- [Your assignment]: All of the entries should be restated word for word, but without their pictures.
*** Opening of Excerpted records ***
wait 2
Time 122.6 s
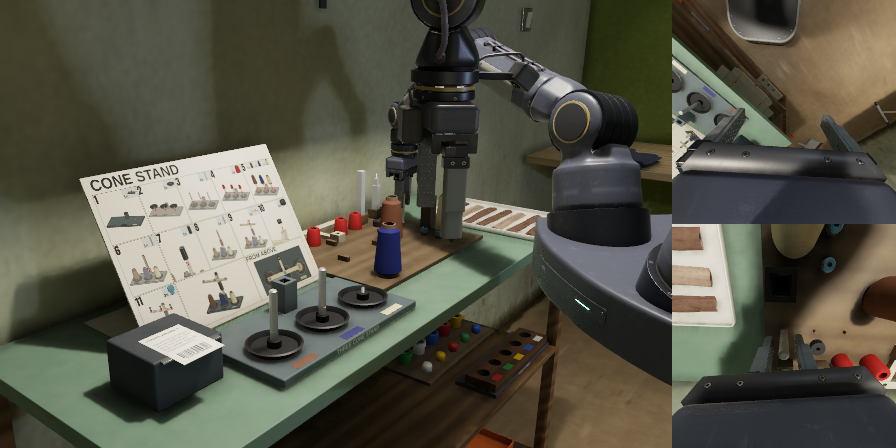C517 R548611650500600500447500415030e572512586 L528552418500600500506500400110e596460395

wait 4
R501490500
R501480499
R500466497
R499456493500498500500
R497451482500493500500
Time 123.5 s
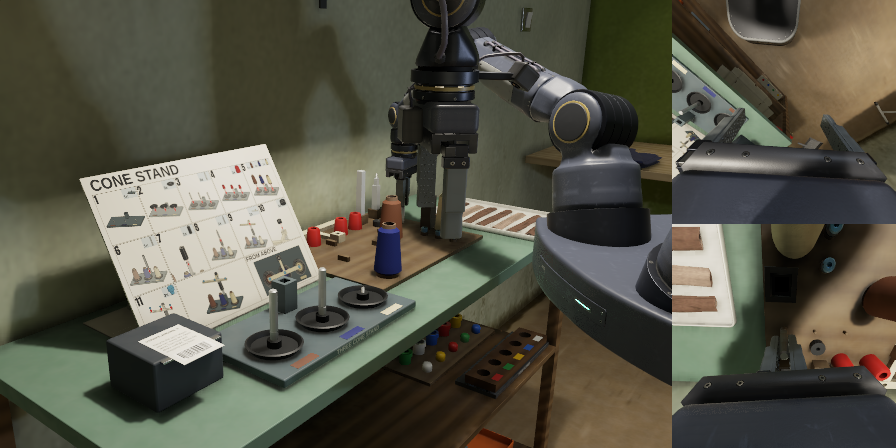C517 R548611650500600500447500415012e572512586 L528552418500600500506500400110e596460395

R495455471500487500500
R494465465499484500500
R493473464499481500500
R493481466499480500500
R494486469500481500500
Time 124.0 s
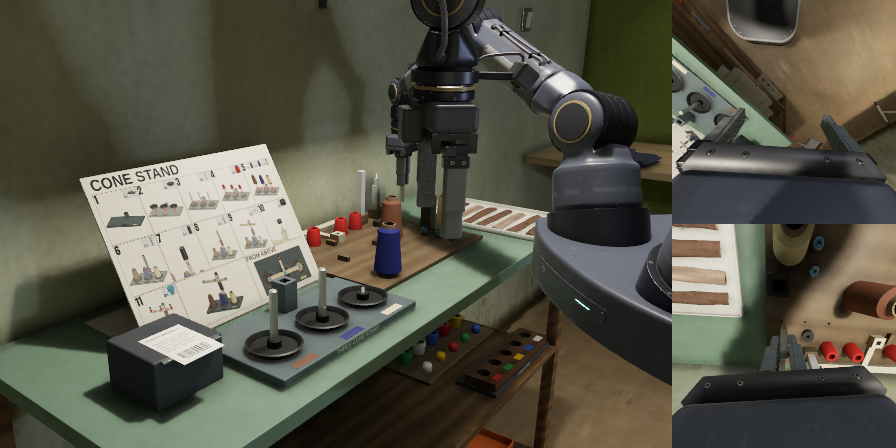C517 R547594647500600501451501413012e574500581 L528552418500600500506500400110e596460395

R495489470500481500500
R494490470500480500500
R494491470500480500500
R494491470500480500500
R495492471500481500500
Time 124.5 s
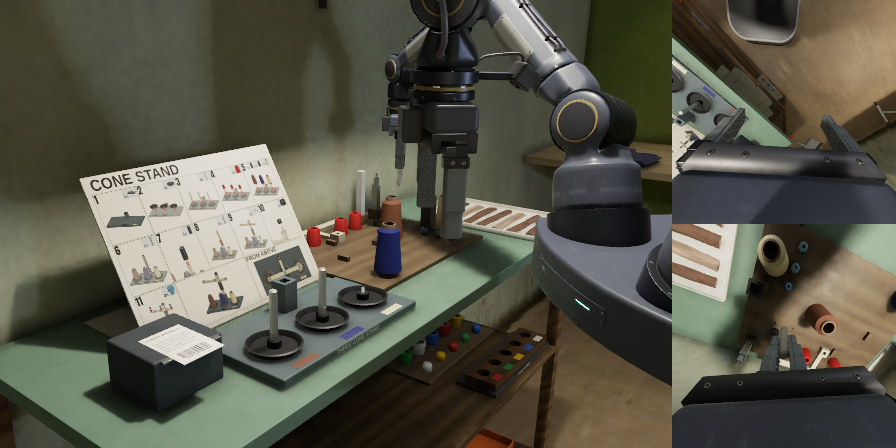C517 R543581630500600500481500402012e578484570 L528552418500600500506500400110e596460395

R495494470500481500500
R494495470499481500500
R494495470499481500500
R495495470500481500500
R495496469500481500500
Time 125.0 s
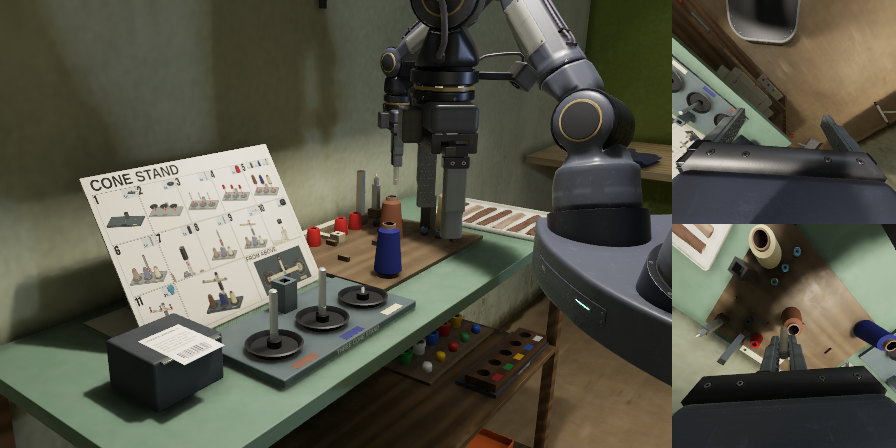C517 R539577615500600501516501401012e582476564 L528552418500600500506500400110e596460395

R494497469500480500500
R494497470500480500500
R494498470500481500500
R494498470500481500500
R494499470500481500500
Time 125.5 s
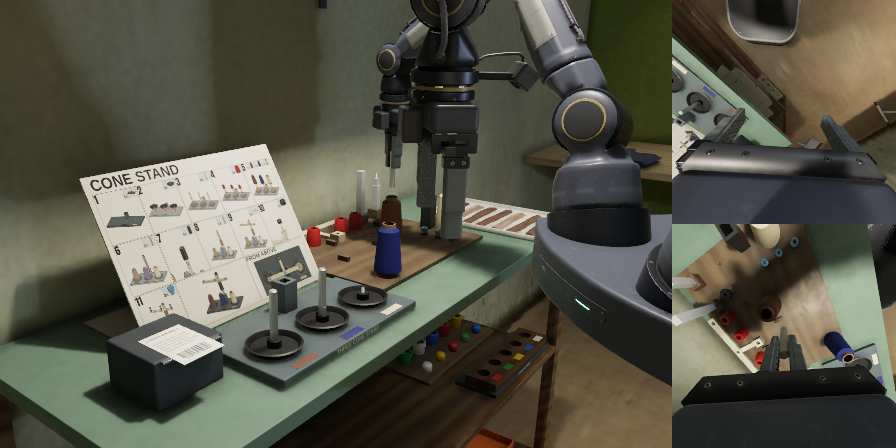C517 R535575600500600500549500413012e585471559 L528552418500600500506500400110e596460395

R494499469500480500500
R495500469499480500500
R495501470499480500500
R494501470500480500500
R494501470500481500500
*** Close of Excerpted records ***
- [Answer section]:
wait 2
Time 122.6 s
C517 R548611650500600500447500415030e572512586 L528552418500600500506500400110e596460395

wait 4
R501490500
R501480499
R500466497
R499456493500498500500
R497451482500493500500
Time 123.5 s
C517 R548611650500600500447500415012e572512586 L528552418500600500506500400110e596460395

R495455471500487500500
R494465465499484500500
R493473464499481500500
R493481466499480500500
R494486469500481500500
Time 124.0 s
C517 R547594647500600501451501413012e574500581 L528552418500600500506500400110e596460395

R495489470500481500500
R494490470500480500500
R494491470500480500500
R494491470500480500500
R495492471500481500500
Time 124.5 s
C517 R543581630500600500481500402012e578484570 L528552418500600500506500400110e596460395

R495494470500481500500
R494495470499481500500
R494495470499481500500
R495495470500481500500
R495496469500481500500
Time 125.0 s
C517 R539577615500600501516501401012e582476564 L528552418500600500506500400110e596460395

R494497469500480500500
R494497470500480500500
R494498470500481500500
R494498470500481500500
R494499470500481500500
Time 125.5 s
C517 R535575600500600500549500413012e585471559 L528552418500600500506500400110e596460395

R494499469500480500500
R495500469499480500500
R495501470499480500500
R494501470500480500500
R494501470500481500500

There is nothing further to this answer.